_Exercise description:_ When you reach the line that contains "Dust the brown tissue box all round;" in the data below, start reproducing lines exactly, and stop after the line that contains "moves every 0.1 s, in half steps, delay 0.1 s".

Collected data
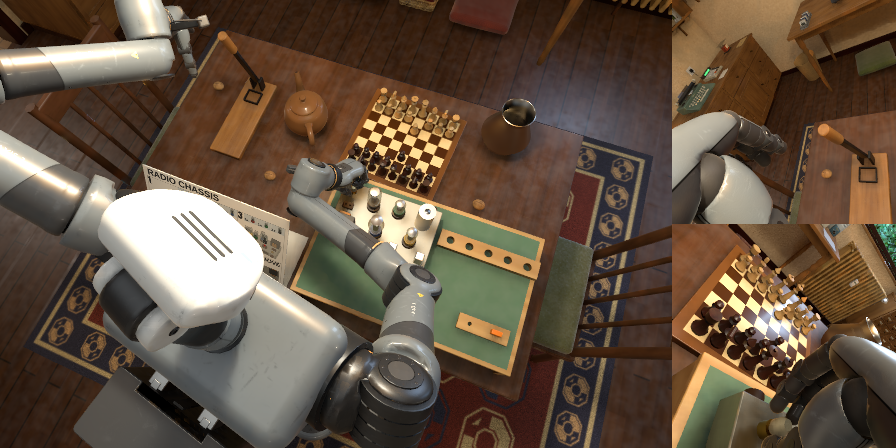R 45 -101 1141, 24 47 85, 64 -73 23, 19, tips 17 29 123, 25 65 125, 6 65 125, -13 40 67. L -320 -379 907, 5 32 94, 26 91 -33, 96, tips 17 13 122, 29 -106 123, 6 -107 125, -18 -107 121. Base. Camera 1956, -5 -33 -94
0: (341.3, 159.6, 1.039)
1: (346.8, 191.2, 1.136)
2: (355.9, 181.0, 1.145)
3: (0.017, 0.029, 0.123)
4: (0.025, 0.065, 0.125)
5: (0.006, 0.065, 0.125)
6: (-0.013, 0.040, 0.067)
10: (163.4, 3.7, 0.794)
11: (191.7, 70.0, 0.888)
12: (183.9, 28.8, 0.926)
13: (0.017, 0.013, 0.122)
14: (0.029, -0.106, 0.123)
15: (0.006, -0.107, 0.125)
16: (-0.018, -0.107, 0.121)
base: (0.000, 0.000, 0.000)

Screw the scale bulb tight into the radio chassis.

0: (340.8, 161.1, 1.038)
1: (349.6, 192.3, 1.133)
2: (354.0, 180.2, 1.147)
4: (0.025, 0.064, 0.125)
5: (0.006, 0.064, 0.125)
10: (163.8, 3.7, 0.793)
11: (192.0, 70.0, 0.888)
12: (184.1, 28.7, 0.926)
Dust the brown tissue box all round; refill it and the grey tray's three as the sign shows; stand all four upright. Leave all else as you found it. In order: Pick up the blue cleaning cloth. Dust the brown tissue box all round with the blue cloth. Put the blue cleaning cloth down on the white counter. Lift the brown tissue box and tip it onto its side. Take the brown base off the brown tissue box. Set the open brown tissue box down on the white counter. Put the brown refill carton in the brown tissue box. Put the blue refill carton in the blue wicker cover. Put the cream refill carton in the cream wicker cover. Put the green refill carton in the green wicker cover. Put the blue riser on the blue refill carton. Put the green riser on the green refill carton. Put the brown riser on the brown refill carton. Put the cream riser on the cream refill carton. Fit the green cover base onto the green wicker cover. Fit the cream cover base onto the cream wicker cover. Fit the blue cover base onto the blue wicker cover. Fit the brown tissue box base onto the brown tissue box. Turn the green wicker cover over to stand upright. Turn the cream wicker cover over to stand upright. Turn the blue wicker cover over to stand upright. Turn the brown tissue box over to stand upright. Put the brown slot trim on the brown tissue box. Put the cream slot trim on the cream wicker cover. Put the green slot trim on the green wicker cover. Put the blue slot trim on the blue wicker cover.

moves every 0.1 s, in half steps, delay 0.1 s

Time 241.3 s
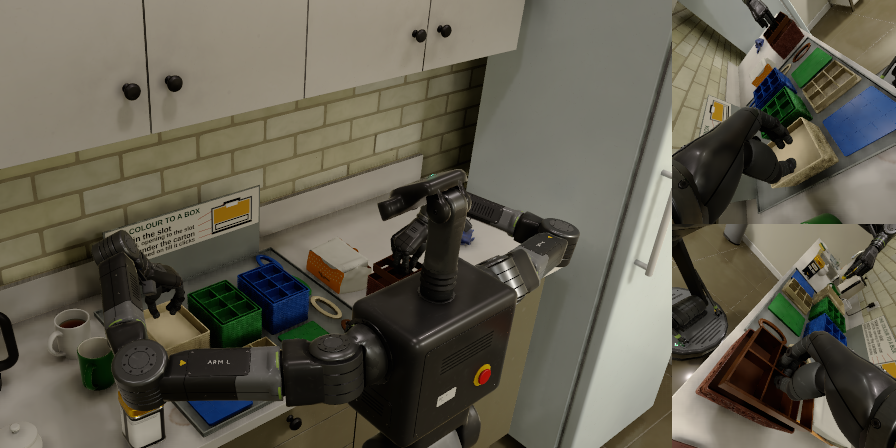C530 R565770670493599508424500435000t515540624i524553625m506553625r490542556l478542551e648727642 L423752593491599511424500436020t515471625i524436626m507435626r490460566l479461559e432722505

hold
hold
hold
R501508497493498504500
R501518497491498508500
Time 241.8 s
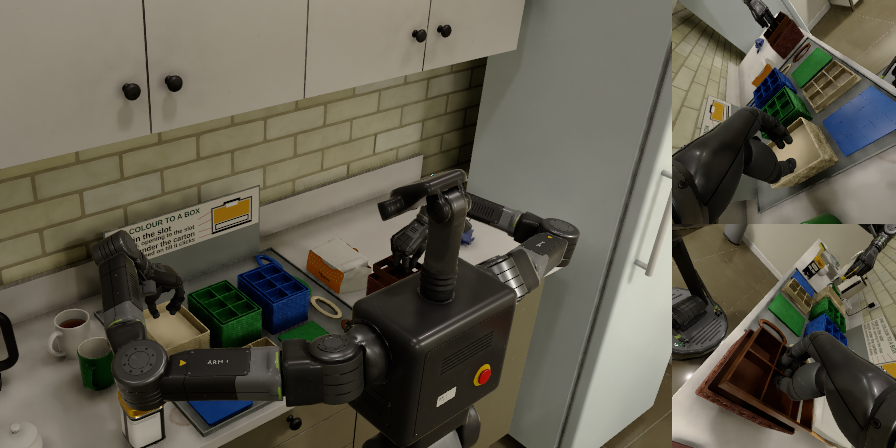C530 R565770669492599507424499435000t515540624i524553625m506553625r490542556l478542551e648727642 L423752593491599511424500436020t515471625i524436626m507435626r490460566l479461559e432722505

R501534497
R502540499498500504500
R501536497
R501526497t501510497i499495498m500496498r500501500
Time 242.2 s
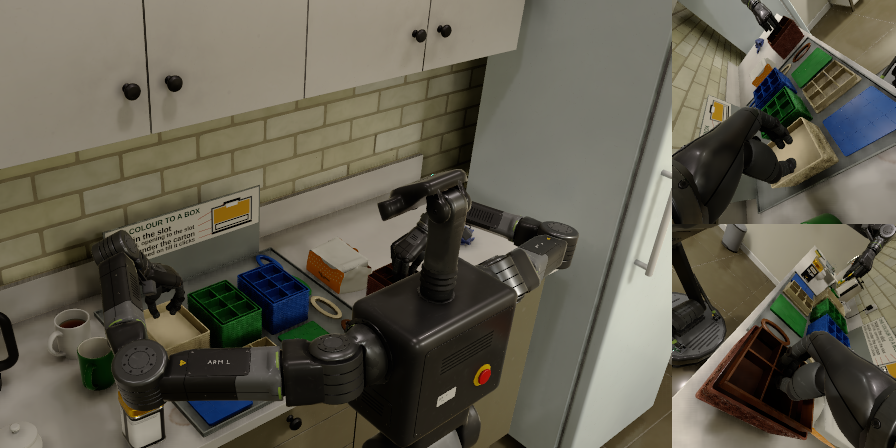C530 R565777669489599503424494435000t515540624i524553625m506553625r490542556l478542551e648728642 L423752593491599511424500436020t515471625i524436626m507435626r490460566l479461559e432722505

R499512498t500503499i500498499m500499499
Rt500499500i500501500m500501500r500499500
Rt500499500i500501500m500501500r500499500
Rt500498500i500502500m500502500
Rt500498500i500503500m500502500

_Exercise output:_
Dust the brown tissue box all round; refill it and the grey tray's three as the sign shows; stand all four upright. Leave all else as you found it. In order: Pick up the blue cleaning cloth. Dust the brown tissue box all round with the blue cloth. Put the blue cleaning cloth down on the white counter. Lift the brown tissue box and tip it onto its side. Take the brown base off the brown tissue box. Set the open brown tissue box down on the white counter. Put the brown refill carton in the brown tissue box. Put the blue refill carton in the blue wicker cover. Put the cream refill carton in the cream wicker cover. Put the green refill carton in the green wicker cover. Put the blue riser on the blue refill carton. Put the green riser on the green refill carton. Put the brown riser on the brown refill carton. Put the cream riser on the cream refill carton. Fit the green cover base onto the green wicker cover. Fit the cream cover base onto the cream wicker cover. Fit the blue cover base onto the blue wicker cover. Fit the brown tissue box base onto the brown tissue box. Turn the green wicker cover over to stand upright. Turn the cream wicker cover over to stand upright. Turn the blue wicker cover over to stand upright. Turn the brown tissue box over to stand upright. Put the brown slot trim on the brown tissue box. Put the cream slot trim on the cream wicker cover. Put the green slot trim on the green wicker cover. Put the blue slot trim on the blue wicker cover.

moves every 0.1 s, in half steps, delay 0.1 s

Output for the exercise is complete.